The following are equivalent:

$(1): \quad X$ contains an uncountable subset

$(2): \quad X$ is uncountable

$(3): \quad $ Every sequence of distinct points $\sequence {x_n}_{n \mathop \in \N}$ in $X$ omits at least one $x \in X$

$(4): \quad $ There is no surjection $\N \twoheadrightarrow X$

$(5): \quad X$ is infinite and there is no bijection $X \leftrightarrow \N$

Assuming the Continuum Hypothesis holds, we also have the equivalent uncountability condition:

$(6): \quad $There exist extended real numbers $a < b$ and a surjection $X \to \closedint a b$

Proof

Recall that $X$ is uncountable if there is no injection $X \hookrightarrow \N$.

$(1)$ implies $(2)$

Suppose there exists an injection $f: X \hookrightarrow \N$.

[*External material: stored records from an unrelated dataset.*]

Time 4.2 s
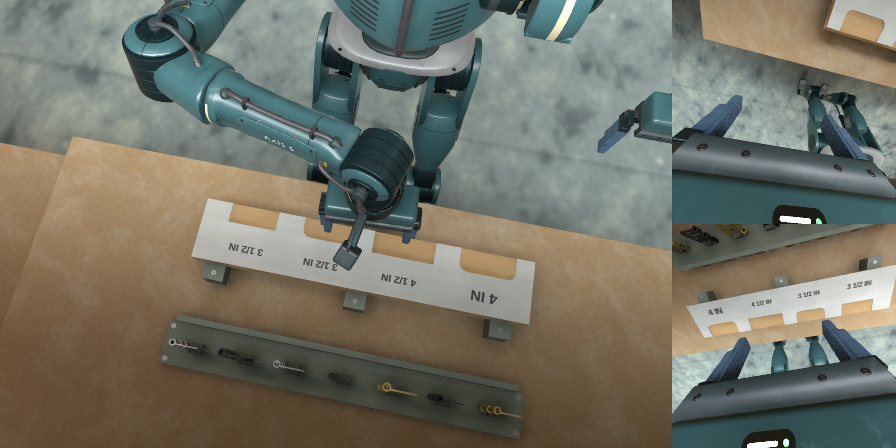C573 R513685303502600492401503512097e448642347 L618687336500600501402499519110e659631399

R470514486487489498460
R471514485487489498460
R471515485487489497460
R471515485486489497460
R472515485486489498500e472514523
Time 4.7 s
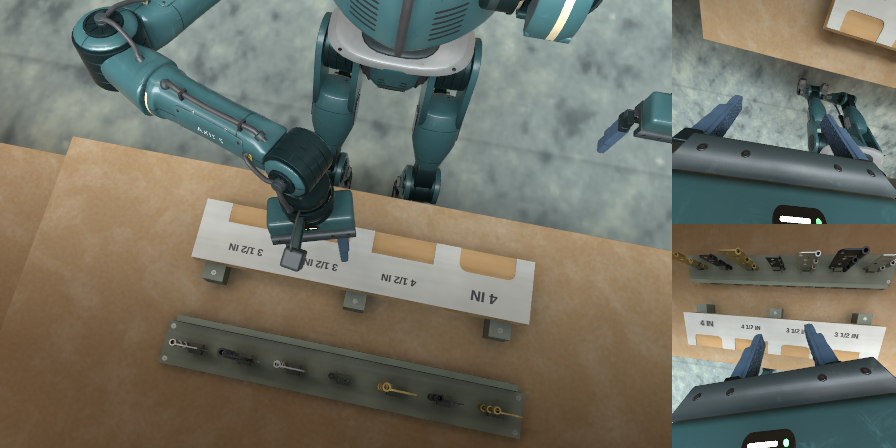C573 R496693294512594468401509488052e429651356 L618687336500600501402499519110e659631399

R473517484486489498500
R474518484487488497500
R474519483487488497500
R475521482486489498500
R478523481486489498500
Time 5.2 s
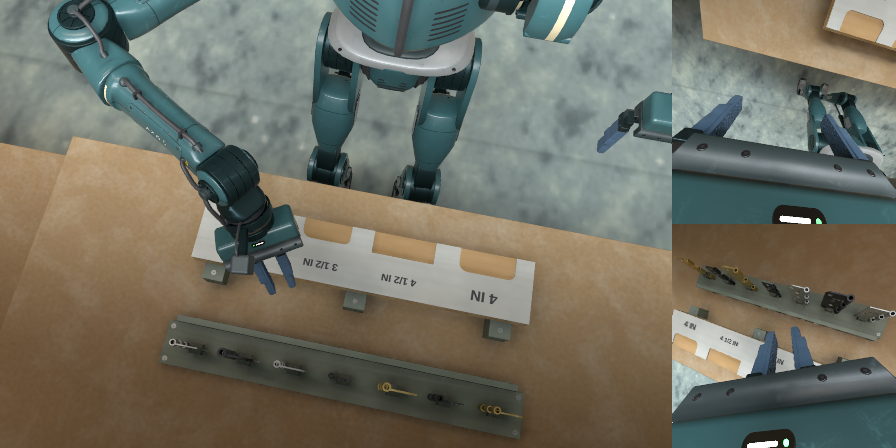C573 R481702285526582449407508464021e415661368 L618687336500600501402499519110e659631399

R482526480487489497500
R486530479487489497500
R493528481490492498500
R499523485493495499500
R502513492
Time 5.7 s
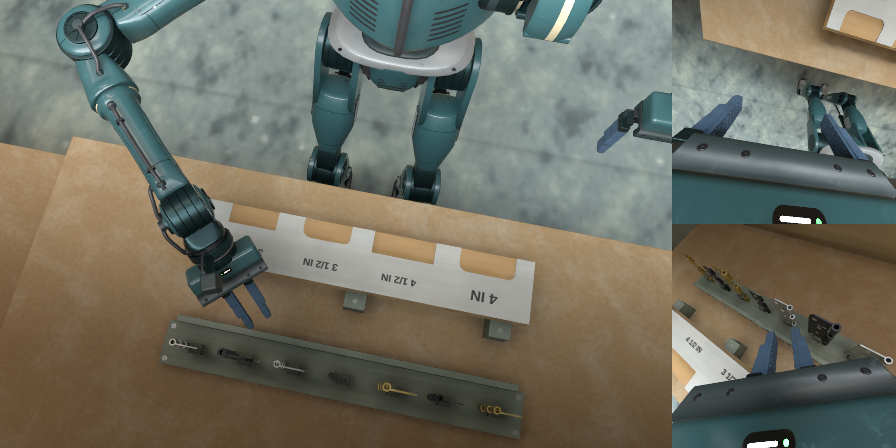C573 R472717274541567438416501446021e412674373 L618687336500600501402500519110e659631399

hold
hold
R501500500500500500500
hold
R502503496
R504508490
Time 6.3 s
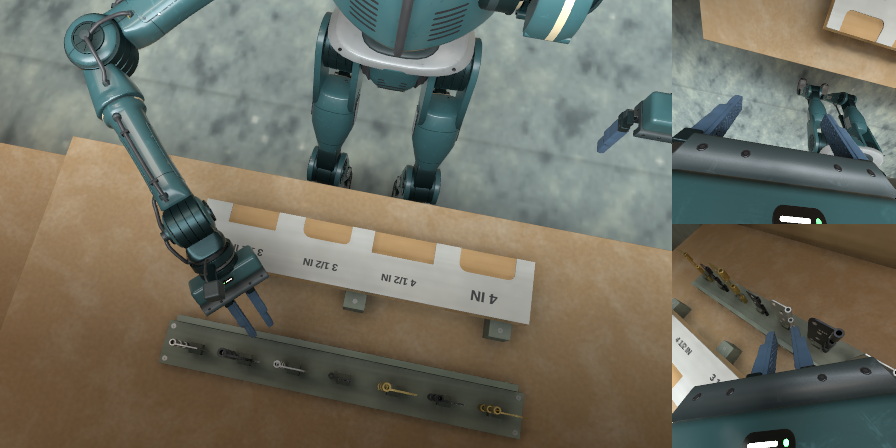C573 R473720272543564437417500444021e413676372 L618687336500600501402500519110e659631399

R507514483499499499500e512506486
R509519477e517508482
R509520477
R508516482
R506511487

Let $Y \subseteq X$ be uncountable.

Then $\hat f: Y \to \N$ defined as:

$\hat f = \set {\map f x: x \in Y}$

is an injection $Y \hookrightarrow N$, which is a contradiction.

$\Box$

$(2)$ implies $(3)$

Suppose $\sequence {x_n}_{n \mathop \in \N}$ is a sequence of distinct points such that every $x \in X$ equals $x_n$ for some $n$.

Since the $x_n$ are distinct, this $n$ is unique.

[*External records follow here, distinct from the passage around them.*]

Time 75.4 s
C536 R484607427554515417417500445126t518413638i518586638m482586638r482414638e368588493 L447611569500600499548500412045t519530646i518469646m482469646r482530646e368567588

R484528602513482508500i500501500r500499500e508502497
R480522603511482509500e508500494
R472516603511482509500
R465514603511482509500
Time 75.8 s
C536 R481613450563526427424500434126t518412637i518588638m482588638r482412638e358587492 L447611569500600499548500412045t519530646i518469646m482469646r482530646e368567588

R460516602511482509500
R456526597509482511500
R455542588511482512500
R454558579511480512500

Let $f: X \to \N$ be defined by $\map f x = n$, where $n$ is the unique natural number such that $x_n = x$.

Then $f$ is injective because $n = m$ implies that $x_n = x_m$.

So there is an injection $X \hookrightarrow \N$, a contradiction.

$\Box$

$(3)$ implies $(4)$

Suppose there exists a surjection $f: \N \to X$.

Therefore every $x \in X$ is $\map f n$ for some $n \in \N$.

Define $g: X \to \N$ by $\map g x = \inf \set {n \in \N : \map f n = x}$.

Then if $\map g {x_1} = \map g {x_2} = n$, we have $\map f n = x_1$ and $\map f n = x_2$.

So by the definition of a mapping, $x_1 = x_2$.

Therefore $g$ is an injection $X \to \N$, a contradiction.

$\Box$

$(4)$ implies $(5)$

Since there exists no surjection $\N \to X$, and a bijection $\N \to X$ must be surjective, there is no such mapping.

$\Box$

$(5)$ implies $(1)$

Suppose $f: X \hookrightarrow \N$ is an injection.

We essentially relabel the image of $f$ to obtain a bijection, and thus a contradiction.

Construct a map $g: X \to \N$ as follows.

Let $S_1 = \Img f$ and:

$x_1 = \map {f^{-1} } {\inf \set {n \in \N : n \in S_1} }$

and define $\map f x = 1$.

Note that $x$ is a singleton because $f$ is injective.

Given $S_n \subseteq \Img f$, let:

$x_n = \map {f^{-1} } {\inf \set {n \in \N : n \in S_n} }$

and set $S_{n + 1} = S_n \setminus x_n$.

The mapping:

$n \stackrel {f^{-1} } \longrightarrow x_k \stackrel g \longrightarrow k$

defines a bijection from $\Img f$ to $\N$, so $g$ is injective because $f$ is.

Furthermore $g$ assigns each $n \in \N$ to some $x \in X$ (because $X$ is infinite) so $g$ is surjective.

Thus $g$ is a bijection, a contradiction.

$\Box$

$(6)$ implies $(1)$

$\blacksquare$